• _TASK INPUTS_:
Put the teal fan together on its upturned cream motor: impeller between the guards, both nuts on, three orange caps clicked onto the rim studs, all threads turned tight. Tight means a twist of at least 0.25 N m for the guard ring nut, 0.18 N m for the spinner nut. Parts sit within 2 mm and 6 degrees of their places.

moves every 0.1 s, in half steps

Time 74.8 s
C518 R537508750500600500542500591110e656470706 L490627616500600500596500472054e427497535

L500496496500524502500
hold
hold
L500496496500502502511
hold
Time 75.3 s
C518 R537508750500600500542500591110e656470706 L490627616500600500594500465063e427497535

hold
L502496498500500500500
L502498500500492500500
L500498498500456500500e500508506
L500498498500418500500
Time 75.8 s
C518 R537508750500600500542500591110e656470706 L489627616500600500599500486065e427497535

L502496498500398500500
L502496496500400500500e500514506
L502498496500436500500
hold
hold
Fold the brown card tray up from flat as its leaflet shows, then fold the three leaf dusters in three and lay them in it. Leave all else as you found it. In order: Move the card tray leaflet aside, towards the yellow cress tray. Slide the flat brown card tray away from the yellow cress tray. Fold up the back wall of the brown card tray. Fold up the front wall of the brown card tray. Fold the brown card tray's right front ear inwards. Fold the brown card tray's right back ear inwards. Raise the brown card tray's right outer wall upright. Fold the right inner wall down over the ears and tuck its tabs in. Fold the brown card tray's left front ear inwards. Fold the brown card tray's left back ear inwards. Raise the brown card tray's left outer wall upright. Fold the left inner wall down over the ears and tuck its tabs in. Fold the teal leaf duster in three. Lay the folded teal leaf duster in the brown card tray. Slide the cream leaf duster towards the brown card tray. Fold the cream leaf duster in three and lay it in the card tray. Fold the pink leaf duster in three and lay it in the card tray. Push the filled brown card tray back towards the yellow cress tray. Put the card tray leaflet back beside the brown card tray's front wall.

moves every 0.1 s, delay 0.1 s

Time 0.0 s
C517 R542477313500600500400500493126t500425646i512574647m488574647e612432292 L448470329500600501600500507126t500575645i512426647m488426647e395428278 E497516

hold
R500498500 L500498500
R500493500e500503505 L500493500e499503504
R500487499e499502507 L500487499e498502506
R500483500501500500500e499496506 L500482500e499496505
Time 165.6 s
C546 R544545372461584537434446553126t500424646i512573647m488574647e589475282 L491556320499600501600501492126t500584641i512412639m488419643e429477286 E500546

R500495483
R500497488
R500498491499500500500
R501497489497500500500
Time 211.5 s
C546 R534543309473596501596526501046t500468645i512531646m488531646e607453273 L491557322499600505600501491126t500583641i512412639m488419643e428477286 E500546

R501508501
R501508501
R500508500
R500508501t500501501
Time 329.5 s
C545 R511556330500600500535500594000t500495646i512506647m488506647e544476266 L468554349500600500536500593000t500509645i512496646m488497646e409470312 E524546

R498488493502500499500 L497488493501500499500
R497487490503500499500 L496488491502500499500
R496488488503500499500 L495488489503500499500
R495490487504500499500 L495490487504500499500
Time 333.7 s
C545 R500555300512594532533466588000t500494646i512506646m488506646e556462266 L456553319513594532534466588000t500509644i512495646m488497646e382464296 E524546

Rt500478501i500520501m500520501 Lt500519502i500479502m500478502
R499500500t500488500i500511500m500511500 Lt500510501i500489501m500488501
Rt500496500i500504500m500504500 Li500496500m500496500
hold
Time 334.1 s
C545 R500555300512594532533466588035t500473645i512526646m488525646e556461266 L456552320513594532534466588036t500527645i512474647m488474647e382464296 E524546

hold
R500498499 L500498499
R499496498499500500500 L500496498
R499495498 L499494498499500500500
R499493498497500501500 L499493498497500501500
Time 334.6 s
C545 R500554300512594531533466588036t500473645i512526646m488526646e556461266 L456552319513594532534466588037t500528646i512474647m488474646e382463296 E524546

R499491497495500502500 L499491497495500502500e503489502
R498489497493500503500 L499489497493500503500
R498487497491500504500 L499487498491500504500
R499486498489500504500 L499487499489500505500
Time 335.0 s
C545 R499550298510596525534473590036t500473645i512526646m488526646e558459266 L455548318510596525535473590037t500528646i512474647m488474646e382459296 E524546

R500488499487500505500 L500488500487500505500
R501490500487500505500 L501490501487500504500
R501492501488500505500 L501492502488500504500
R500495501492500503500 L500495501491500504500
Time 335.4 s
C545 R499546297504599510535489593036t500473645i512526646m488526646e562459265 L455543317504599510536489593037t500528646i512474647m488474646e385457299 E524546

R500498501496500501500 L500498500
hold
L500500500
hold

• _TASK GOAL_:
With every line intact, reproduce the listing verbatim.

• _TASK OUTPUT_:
Put the teal fan together on its upturned cream motor: impeller between the guards, both nuts on, three orange caps clicked onto the rim studs, all threads turned tight. Tight means a twist of at least 0.25 N m for the guard ring nut, 0.18 N m for the spinner nut. Parts sit within 2 mm and 6 degrees of their places.

moves every 0.1 s, in half steps

Time 74.8 s
C518 R537508750500600500542500591110e656470706 L490627616500600500596500472054e427497535

L500496496500524502500
hold
hold
L500496496500502502511
hold
Time 75.3 s
C518 R537508750500600500542500591110e656470706 L490627616500600500594500465063e427497535

hold
L502496498500500500500
L502498500500492500500
L500498498500456500500e500508506
L500498498500418500500
Time 75.8 s
C518 R537508750500600500542500591110e656470706 L489627616500600500599500486065e427497535

L502496498500398500500
L502496496500400500500e500514506
L502498496500436500500
hold
hold
Fold the brown card tray up from flat as its leaflet shows, then fold the three leaf dusters in three and lay them in it. Leave all else as you found it. In order: Move the card tray leaflet aside, towards the yellow cress tray. Slide the flat brown card tray away from the yellow cress tray. Fold up the back wall of the brown card tray. Fold up the front wall of the brown card tray. Fold the brown card tray's right front ear inwards. Fold the brown card tray's right back ear inwards. Raise the brown card tray's right outer wall upright. Fold the right inner wall down over the ears and tuck its tabs in. Fold the brown card tray's left front ear inwards. Fold the brown card tray's left back ear inwards. Raise the brown card tray's left outer wall upright. Fold the left inner wall down over the ears and tuck its tabs in. Fold the teal leaf duster in three. Lay the folded teal leaf duster in the brown card tray. Slide the cream leaf duster towards the brown card tray. Fold the cream leaf duster in three and lay it in the card tray. Fold the pink leaf duster in three and lay it in the card tray. Push the filled brown card tray back towards the yellow cress tray. Put the card tray leaflet back beside the brown card tray's front wall.

moves every 0.1 s, delay 0.1 s

Time 0.0 s
C517 R542477313500600500400500493126t500425646i512574647m488574647e612432292 L448470329500600501600500507126t500575645i512426647m488426647e395428278 E497516

hold
R500498500 L500498500
R500493500e500503505 L500493500e499503504
R500487499e499502507 L500487499e498502506
R500483500501500500500e499496506 L500482500e499496505
Time 165.6 s
C546 R544545372461584537434446553126t500424646i512573647m488574647e589475282 L491556320499600501600501492126t500584641i512412639m488419643e429477286 E500546

R500495483
R500497488
R500498491499500500500
R501497489497500500500
Time 211.5 s
C546 R534543309473596501596526501046t500468645i512531646m488531646e607453273 L491557322499600505600501491126t500583641i512412639m488419643e428477286 E500546

R501508501
R501508501
R500508500
R500508501t500501501
Time 329.5 s
C545 R511556330500600500535500594000t500495646i512506647m488506647e544476266 L468554349500600500536500593000t500509645i512496646m488497646e409470312 E524546

R498488493502500499500 L497488493501500499500
R497487490503500499500 L496488491502500499500
R496488488503500499500 L495488489503500499500
R495490487504500499500 L495490487504500499500
Time 333.7 s
C545 R500555300512594532533466588000t500494646i512506646m488506646e556462266 L456553319513594532534466588000t500509644i512495646m488497646e382464296 E524546

Rt500478501i500520501m500520501 Lt500519502i500479502m500478502
R499500500t500488500i500511500m500511500 Lt500510501i500489501m500488501
Rt500496500i500504500m500504500 Li500496500m500496500
hold
Time 334.1 s
C545 R500555300512594532533466588035t500473645i512526646m488525646e556461266 L456552320513594532534466588036t500527645i512474647m488474647e382464296 E524546

hold
R500498499 L500498499
R499496498499500500500 L500496498
R499495498 L499494498499500500500
R499493498497500501500 L499493498497500501500
Time 334.6 s
C545 R500554300512594531533466588036t500473645i512526646m488526646e556461266 L456552319513594532534466588037t500528646i512474647m488474646e382463296 E524546

R499491497495500502500 L499491497495500502500e503489502
R498489497493500503500 L499489497493500503500
R498487497491500504500 L499487498491500504500
R499486498489500504500 L499487499489500505500
Time 335.0 s
C545 R499550298510596525534473590036t500473645i512526646m488526646e558459266 L455548318510596525535473590037t500528646i512474647m488474646e382459296 E524546

R500488499487500505500 L500488500487500505500
R501490500487500505500 L501490501487500504500
R501492501488500505500 L501492502488500504500
R500495501492500503500 L500495501491500504500
Time 335.4 s
C545 R499546297504599510535489593036t500473645i512526646m488526646e562459265 L455543317504599510536489593037t500528646i512474647m488474646e385457299 E524546

R500498501496500501500 L500498500
hold
L500500500
hold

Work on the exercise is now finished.